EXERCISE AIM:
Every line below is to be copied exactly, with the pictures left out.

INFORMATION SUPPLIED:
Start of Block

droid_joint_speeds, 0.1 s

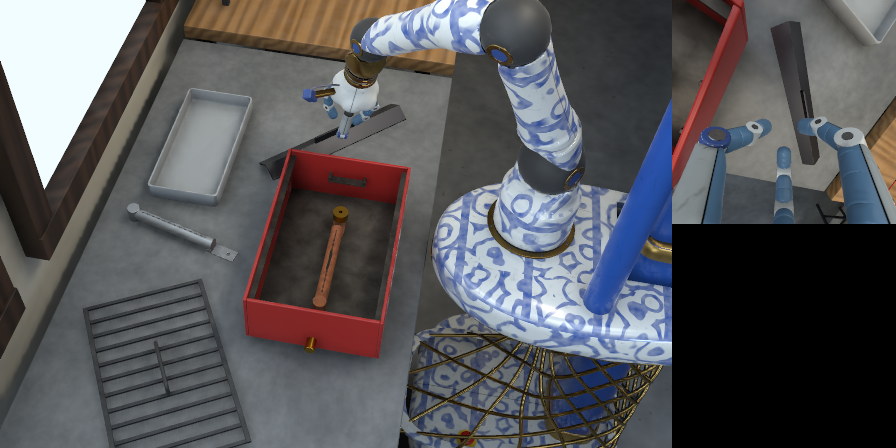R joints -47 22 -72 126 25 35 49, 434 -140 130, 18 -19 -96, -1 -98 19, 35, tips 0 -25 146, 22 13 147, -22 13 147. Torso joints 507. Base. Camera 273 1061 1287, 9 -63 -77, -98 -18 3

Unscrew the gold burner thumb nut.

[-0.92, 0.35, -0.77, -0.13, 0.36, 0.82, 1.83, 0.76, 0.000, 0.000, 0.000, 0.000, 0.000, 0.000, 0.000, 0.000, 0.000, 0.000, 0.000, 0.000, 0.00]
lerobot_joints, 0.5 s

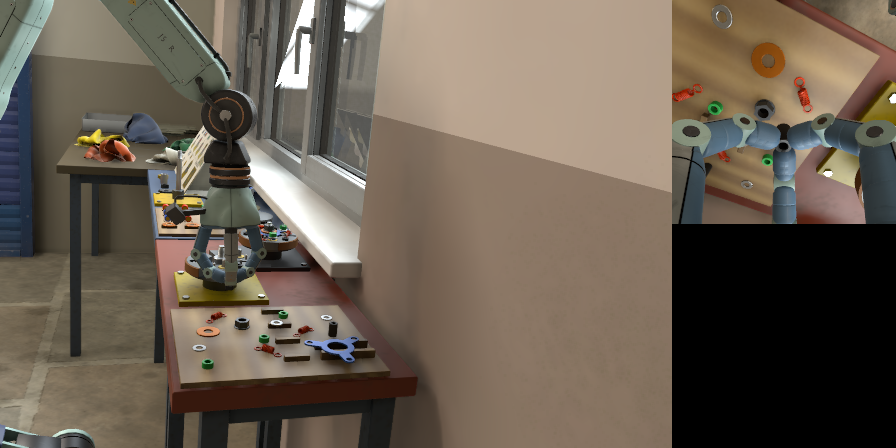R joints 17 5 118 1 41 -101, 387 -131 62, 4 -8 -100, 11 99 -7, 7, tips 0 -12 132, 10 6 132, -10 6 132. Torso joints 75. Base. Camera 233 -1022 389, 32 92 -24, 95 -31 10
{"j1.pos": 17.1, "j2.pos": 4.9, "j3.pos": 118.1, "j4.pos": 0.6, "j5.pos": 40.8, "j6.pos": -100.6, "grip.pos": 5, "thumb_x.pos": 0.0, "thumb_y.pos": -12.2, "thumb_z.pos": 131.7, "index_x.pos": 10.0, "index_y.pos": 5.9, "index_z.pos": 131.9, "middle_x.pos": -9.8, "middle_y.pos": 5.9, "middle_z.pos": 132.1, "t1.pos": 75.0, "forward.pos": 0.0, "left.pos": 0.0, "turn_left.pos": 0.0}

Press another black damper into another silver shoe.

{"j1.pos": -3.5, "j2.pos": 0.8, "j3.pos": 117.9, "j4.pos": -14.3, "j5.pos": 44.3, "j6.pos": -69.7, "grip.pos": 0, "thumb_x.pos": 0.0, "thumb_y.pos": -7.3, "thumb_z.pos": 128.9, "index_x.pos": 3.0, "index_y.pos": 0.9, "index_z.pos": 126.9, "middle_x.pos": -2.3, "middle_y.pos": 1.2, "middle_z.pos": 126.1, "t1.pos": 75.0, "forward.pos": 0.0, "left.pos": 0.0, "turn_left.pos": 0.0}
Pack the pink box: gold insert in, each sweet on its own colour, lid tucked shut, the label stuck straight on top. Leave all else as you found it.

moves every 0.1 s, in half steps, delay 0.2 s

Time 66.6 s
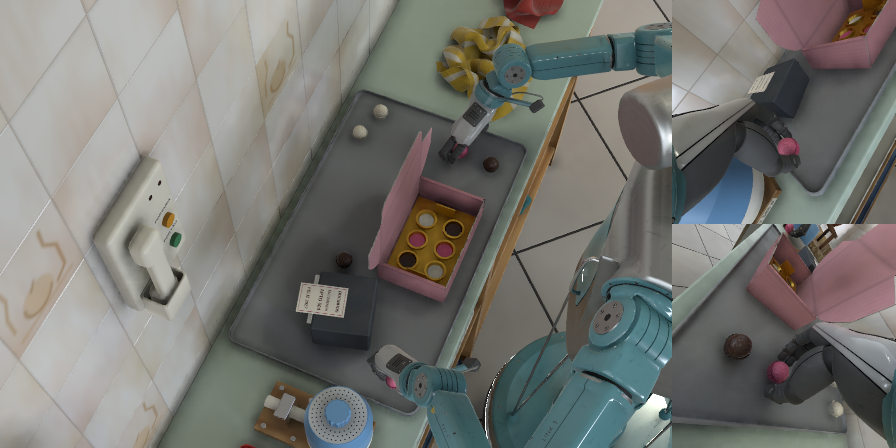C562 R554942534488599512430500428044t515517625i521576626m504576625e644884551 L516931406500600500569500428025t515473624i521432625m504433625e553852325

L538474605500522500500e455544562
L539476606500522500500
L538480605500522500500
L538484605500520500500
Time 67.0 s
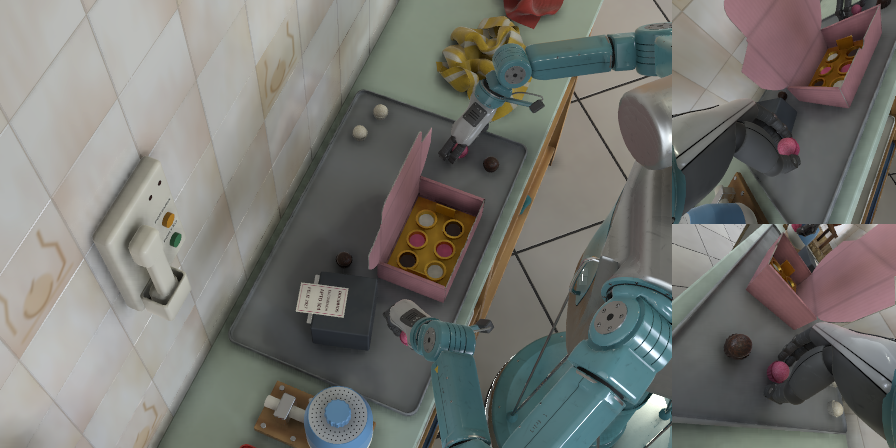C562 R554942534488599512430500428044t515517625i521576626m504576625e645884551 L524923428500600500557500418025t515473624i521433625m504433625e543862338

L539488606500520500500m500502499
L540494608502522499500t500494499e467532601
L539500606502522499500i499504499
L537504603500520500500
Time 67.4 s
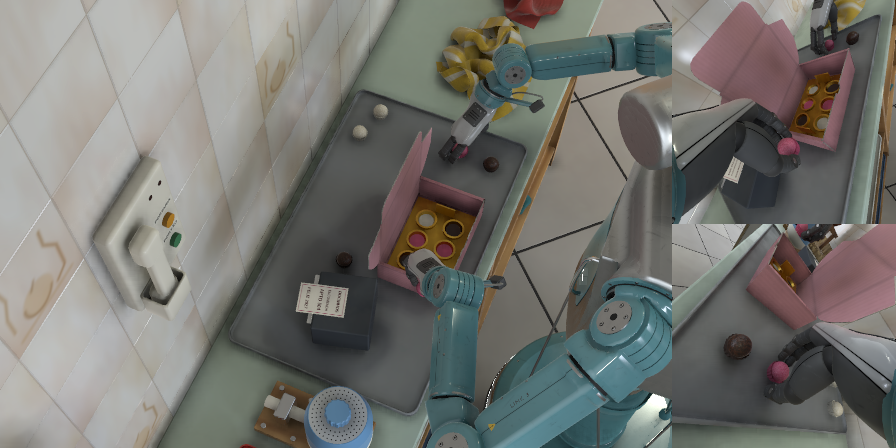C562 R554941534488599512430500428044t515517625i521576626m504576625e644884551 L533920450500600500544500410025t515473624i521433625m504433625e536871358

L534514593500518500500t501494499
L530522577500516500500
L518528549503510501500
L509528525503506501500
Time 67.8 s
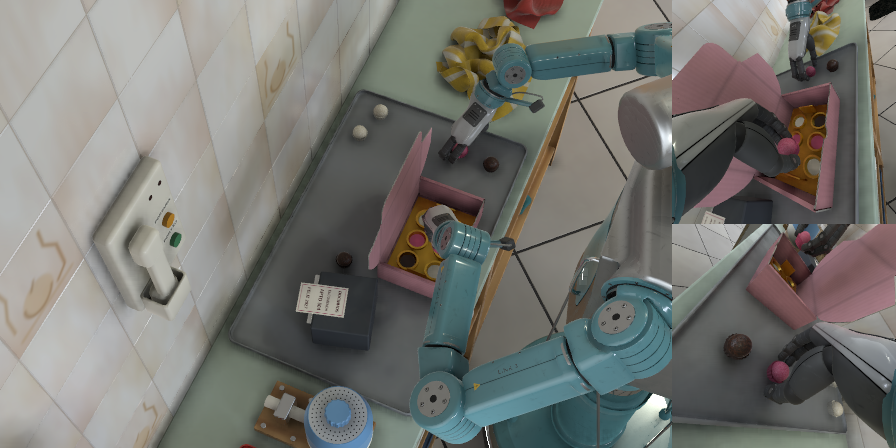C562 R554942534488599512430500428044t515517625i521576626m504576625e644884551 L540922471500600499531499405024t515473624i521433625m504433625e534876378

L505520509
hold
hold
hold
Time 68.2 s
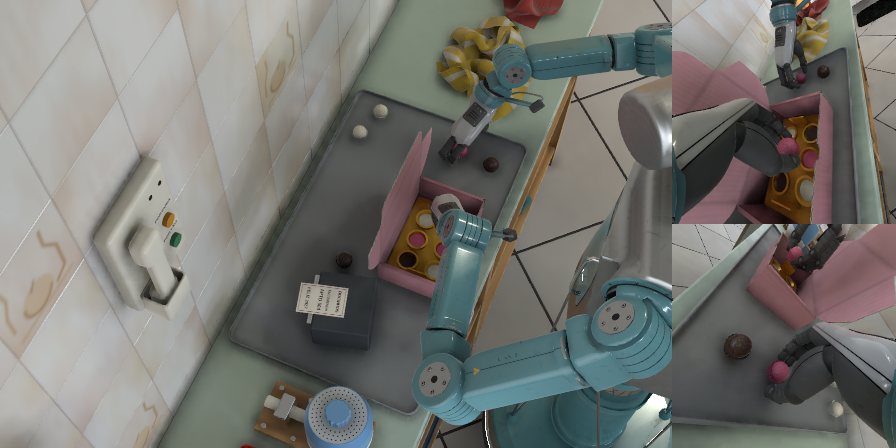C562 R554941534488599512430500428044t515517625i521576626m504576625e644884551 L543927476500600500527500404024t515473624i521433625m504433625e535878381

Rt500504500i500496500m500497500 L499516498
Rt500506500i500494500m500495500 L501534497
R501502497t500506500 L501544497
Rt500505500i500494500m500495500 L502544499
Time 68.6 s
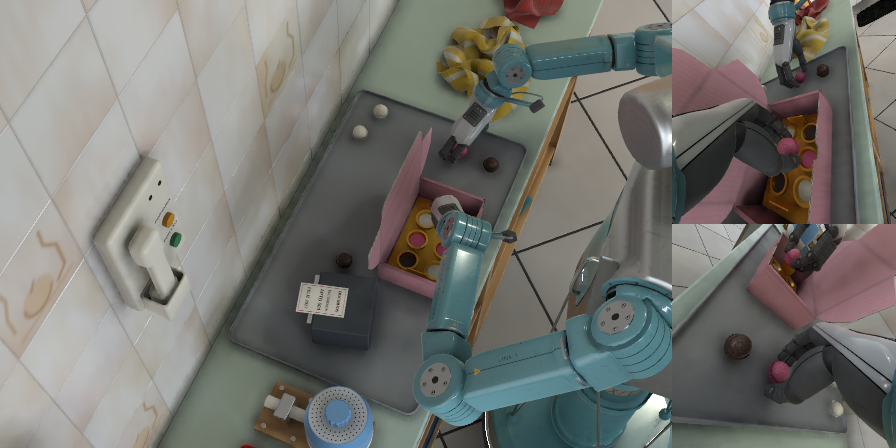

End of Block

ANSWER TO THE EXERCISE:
droid_joint_speeds, 0.1 s

R joints -47 22 -72 126 25 35 49, 434 -140 130, 18 -19 -96, -1 -98 19, 35, tips 0 -25 146, 22 13 147, -22 13 147. Torso joints 507. Base. Camera 273 1061 1287, 9 -63 -77, -98 -18 3

Unscrew the gold burner thumb nut.

[-0.92, 0.35, -0.77, -0.13, 0.36, 0.82, 1.83, 0.76, 0.000, 0.000, 0.000, 0.000, 0.000, 0.000, 0.000, 0.000, 0.000, 0.000, 0.000, 0.000, 0.00]
lerobot_joints, 0.5 s

R joints 17 5 118 1 41 -101, 387 -131 62, 4 -8 -100, 11 99 -7, 7, tips 0 -12 132, 10 6 132, -10 6 132. Torso joints 75. Base. Camera 233 -1022 389, 32 92 -24, 95 -31 10
{"j1.pos": 17.1, "j2.pos": 4.9, "j3.pos": 118.1, "j4.pos": 0.6, "j5.pos": 40.8, "j6.pos": -100.6, "grip.pos": 5, "thumb_x.pos": 0.0, "thumb_y.pos": -12.2, "thumb_z.pos": 131.7, "index_x.pos": 10.0, "index_y.pos": 5.9, "index_z.pos": 131.9, "middle_x.pos": -9.8, "middle_y.pos": 5.9, "middle_z.pos": 132.1, "t1.pos": 75.0, "forward.pos": 0.0, "left.pos": 0.0, "turn_left.pos": 0.0}

Press another black damper into another silver shoe.

{"j1.pos": -3.5, "j2.pos": 0.8, "j3.pos": 117.9, "j4.pos": -14.3, "j5.pos": 44.3, "j6.pos": -69.7, "grip.pos": 0, "thumb_x.pos": 0.0, "thumb_y.pos": -7.3, "thumb_z.pos": 128.9, "index_x.pos": 3.0, "index_y.pos": 0.9, "index_z.pos": 126.9, "middle_x.pos": -2.3, "middle_y.pos": 1.2, "middle_z.pos": 126.1, "t1.pos": 75.0, "forward.pos": 0.0, "left.pos": 0.0, "turn_left.pos": 0.0}
Pack the pink box: gold insert in, each sweet on its own colour, lid tucked shut, the label stuck straight on top. Leave all else as you found it.

moves every 0.1 s, in half steps, delay 0.2 s

Time 66.6 s
C562 R554942534488599512430500428044t515517625i521576626m504576625e644884551 L516931406500600500569500428025t515473624i521432625m504433625e553852325

L538474605500522500500e455544562
L539476606500522500500
L538480605500522500500
L538484605500520500500
Time 67.0 s
C562 R554942534488599512430500428044t515517625i521576626m504576625e645884551 L524923428500600500557500418025t515473624i521433625m504433625e543862338

L539488606500520500500m500502499
L540494608502522499500t500494499e467532601
L539500606502522499500i499504499
L537504603500520500500
Time 67.4 s
C562 R554941534488599512430500428044t515517625i521576626m504576625e644884551 L533920450500600500544500410025t515473624i521433625m504433625e536871358

L534514593500518500500t501494499
L530522577500516500500
L518528549503510501500
L509528525503506501500
Time 67.8 s
C562 R554942534488599512430500428044t515517625i521576626m504576625e644884551 L540922471500600499531499405024t515473624i521433625m504433625e534876378

L505520509
hold
hold
hold
Time 68.2 s
C562 R554941534488599512430500428044t515517625i521576626m504576625e644884551 L543927476500600500527500404024t515473624i521433625m504433625e535878381

Rt500504500i500496500m500497500 L499516498
Rt500506500i500494500m500495500 L501534497
R501502497t500506500 L501544497
Rt500505500i500494500m500495500 L502544499
Time 68.6 s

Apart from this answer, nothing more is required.